Ethics approval(s)	Approved 14/01/2024, Ramon Llull University Research Ethics Committee (CER)-FCSB (Padilla, 326-332, Barcelona, 08025, Spain; +34 93 253 32 56; bsalutcer@blanquerna.url.edu), ref: 2024/01/01
Health condition(s) or problem(s) studied	Genitourinary menopause syndrome
Intervention	Each subject underwent treatment using the IncontiLase® and/or IntimaLase® protocols, delivered through a non-ablative Er:YAG laser device (model SP DYNAMIS, S/N 14003339). The laser applies controlled photothermal energy to elevate epithelial temperatures to approximately 65 °C, promoting collagen remodeling and mucosal tightening. Two sessions were scheduled per participant with an intersession interval of 6–8 weeks. A third session was prescribed selectively, based on individual clinical progression and medical criteria.
Intervention type	Procedure/Surgery
Primary outcome measure(s)	Vaginal anatomical outcomes (Anatomical assessments involved measuring vaginal hiatus and total vaginal length) measured using a Sims speculum to retract vaginal walls and enable direct visualization. The vaginal hiatus was recorded as the maximal transverse distance between the vaginal borders during a Valsalva maneuver, and total vaginal length was measured from the posterior fornix to the hymenal ring, with manual repositioning of point C or D when required. These measures were conducted at three specific time points. The baseline evaluation (EB) was performed before the first laser session.

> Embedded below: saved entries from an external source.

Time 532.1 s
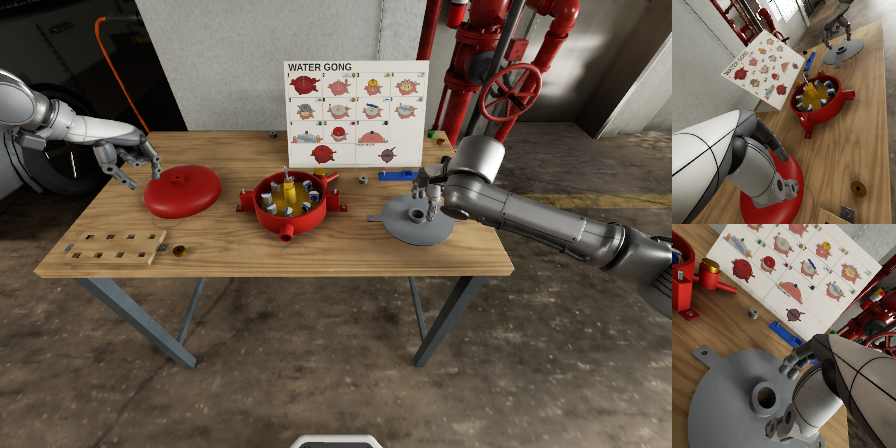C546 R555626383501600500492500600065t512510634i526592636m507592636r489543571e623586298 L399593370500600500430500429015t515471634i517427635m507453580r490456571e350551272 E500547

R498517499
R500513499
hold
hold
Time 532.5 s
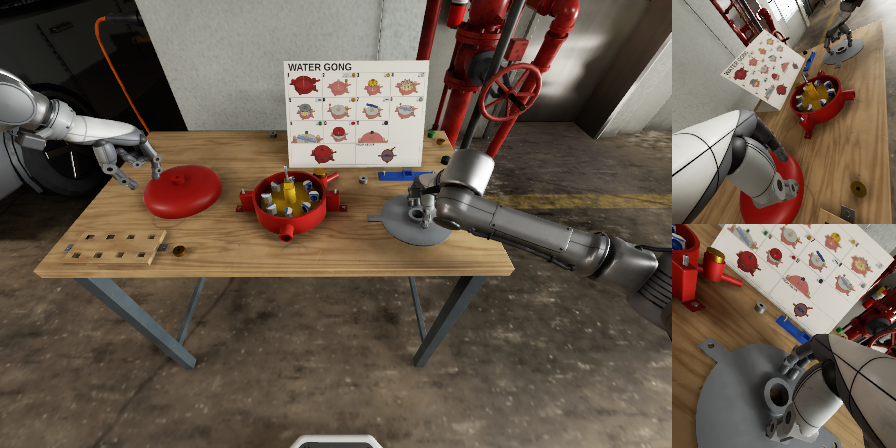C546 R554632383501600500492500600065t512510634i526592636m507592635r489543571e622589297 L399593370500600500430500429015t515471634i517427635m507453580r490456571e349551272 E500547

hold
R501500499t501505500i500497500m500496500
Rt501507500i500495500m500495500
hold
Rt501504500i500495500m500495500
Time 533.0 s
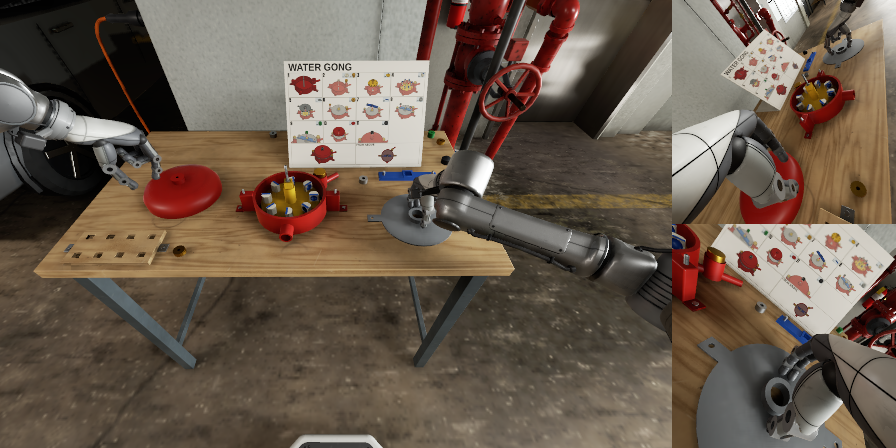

The first follow-up (FU1) took place between 6 and 8 weeks after the initial treatment, while the second follow-up (FU2) was scheduled 6 to 8 weeks after the second laser session.
Key secondary outcome measure(s)	The following secondary outcome measures were assessed at the baseline evaluation (EB) before the first laser session, the first follow-up (FU1) between 6 and 8 weeks after the initial treatment, and the second follow-up (FU2) 6 to 8 weeks after the second laser session: 1. Sexual function measured using the Female Sexual Function Index (FSFI) 2. Incontinence severity measured using the International Consultation on Incontinence Questionnaire - Short Form (ICIQ-SF) 3. Quality of life measured using the Incontinence Quality of Life Questionnaire (I-QOL) 4. The pelvic floor strength measured using the Oxford Grading Scale for Pelvic Floor Muscle Strength
Completion date	25/01/2025

Eligibility

Participant type(s)	Patient
Age group	Mixed
Lower age limit	49.11 Years
Upper age limit	67.1 Years
Sex	Female
Target sample size at registration	47
Total final enrolment	47
Key inclusion criteria	1. Treated at the participating unit 2. Presented with clinical manifestations of GSM such as vaginal dryness, dyspareunia, a sensation of laxity, urinary incontinence, or sexual dysfunction 3. Written informed consent obtained before enrollment
Key exclusion criteria	1. Not having menopause or GMS 2. No written informed consent
Date of first enrolment	27/01/2024
Date of final enrolment	03/10/2024

Locations

Countries of recruitment

Spain

Study participating centre

RAPbarcelona

Avinguda Diagonal 263
Barcelona
08037
Spain

Results and Publications

Individual participant data (IPD) Intention to share	Yes
IPD sharing plan summary	Available on request
IPD sharing plan	The datasets generated and analysed during the current study will be available upon request from Prof Inés Ramírez García (inesrg@blanquerna.url.edu); type of data: all raw data; timing: not yet known; consent obtained: yes; anonymization: coded/anonymous; restrictions: none; additional comments: none.

Study outputs

Output type	Details	Date created	Date added	Peer reviewed?	Patient-facing?
Participant information sheet	Participant information sheet	11/11/2025	11/11/2025	No	Yes

Editorial Notes

27/08/2025: Study's existence confirmed by the Faculty of Health Sciences Blanquerna - Ramon Llull University Research Ethics Committee (CER)-FCSB, Spain.